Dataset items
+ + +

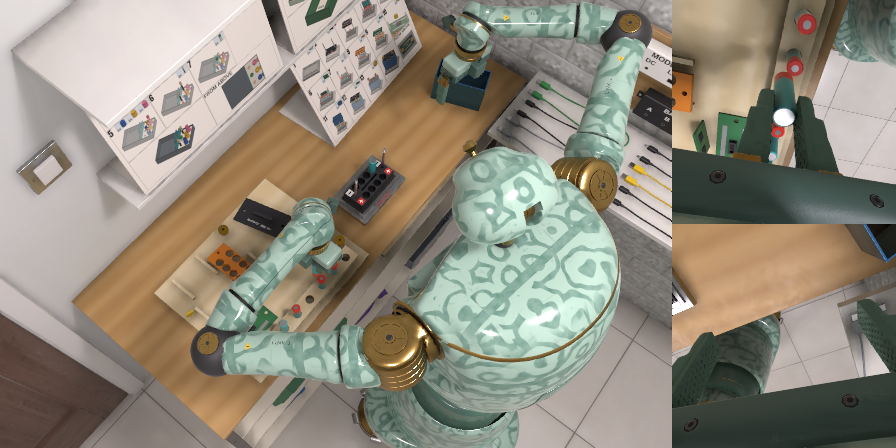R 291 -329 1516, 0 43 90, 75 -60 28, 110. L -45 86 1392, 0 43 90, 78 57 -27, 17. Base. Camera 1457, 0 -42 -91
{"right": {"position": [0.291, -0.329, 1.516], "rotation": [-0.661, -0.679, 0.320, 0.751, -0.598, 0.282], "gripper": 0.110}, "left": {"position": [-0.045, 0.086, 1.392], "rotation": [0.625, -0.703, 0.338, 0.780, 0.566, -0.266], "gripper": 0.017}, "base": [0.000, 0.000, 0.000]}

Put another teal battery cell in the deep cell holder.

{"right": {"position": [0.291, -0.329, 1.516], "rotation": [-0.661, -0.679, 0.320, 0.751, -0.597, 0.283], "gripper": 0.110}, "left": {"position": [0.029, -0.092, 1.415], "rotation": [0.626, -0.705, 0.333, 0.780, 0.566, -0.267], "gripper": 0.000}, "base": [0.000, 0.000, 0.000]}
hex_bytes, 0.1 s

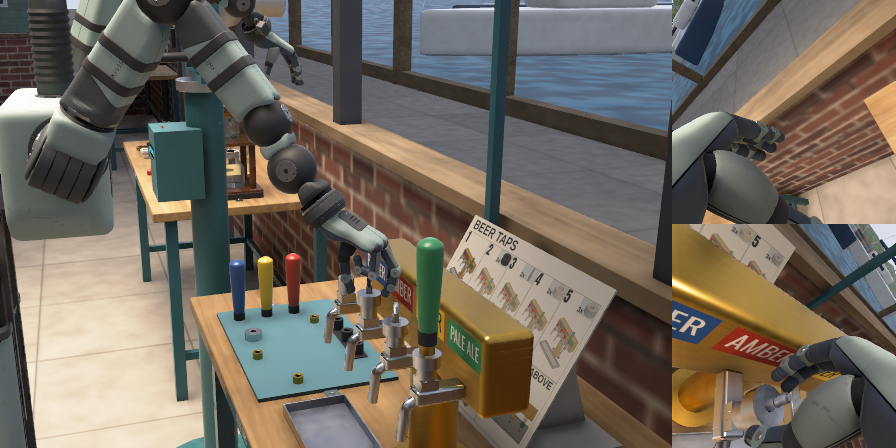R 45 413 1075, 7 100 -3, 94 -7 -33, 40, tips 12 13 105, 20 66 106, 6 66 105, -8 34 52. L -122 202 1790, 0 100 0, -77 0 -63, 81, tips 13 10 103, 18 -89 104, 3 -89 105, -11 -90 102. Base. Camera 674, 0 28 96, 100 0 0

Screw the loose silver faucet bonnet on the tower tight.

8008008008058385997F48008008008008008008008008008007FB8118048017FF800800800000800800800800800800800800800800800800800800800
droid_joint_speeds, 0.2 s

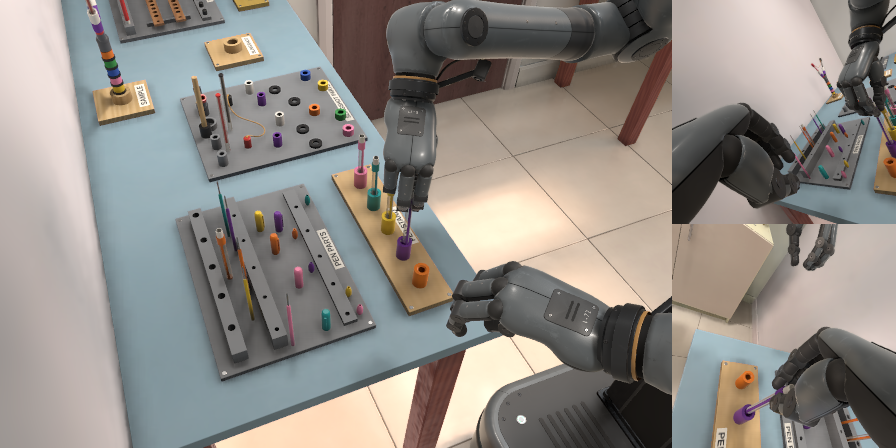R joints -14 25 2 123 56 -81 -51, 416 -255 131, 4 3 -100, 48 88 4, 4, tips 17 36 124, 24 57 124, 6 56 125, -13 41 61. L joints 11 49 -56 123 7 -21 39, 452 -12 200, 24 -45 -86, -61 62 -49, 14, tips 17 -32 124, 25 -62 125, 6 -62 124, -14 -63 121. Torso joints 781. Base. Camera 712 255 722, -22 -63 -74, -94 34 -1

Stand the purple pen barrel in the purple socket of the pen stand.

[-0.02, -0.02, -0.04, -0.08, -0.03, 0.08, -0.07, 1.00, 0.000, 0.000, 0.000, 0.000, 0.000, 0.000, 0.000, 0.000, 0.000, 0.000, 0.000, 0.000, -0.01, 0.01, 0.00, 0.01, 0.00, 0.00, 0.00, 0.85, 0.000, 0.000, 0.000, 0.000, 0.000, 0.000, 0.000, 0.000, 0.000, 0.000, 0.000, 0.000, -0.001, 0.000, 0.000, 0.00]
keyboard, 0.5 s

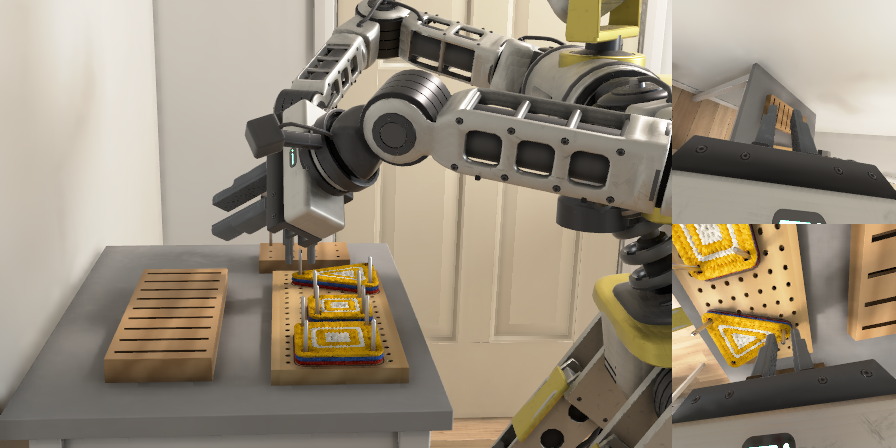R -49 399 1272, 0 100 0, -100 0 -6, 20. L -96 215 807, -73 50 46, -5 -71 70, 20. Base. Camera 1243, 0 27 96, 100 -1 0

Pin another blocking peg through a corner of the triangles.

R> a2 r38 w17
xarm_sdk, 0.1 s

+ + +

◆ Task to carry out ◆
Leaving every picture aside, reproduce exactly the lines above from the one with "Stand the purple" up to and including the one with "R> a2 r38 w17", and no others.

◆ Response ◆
Stand the purple pen barrel in the purple socket of the pen stand.

[-0.02, -0.02, -0.04, -0.08, -0.03, 0.08, -0.07, 1.00, 0.000, 0.000, 0.000, 0.000, 0.000, 0.000, 0.000, 0.000, 0.000, 0.000, 0.000, 0.000, -0.01, 0.01, 0.00, 0.01, 0.00, 0.00, 0.00, 0.85, 0.000, 0.000, 0.000, 0.000, 0.000, 0.000, 0.000, 0.000, 0.000, 0.000, 0.000, 0.000, -0.001, 0.000, 0.000, 0.00]
keyboard, 0.5 s

R -49 399 1272, 0 100 0, -100 0 -6, 20. L -96 215 807, -73 50 46, -5 -71 70, 20. Base. Camera 1243, 0 27 96, 100 -1 0

Pin another blocking peg through a corner of the triangles.

R> a2 r38 w17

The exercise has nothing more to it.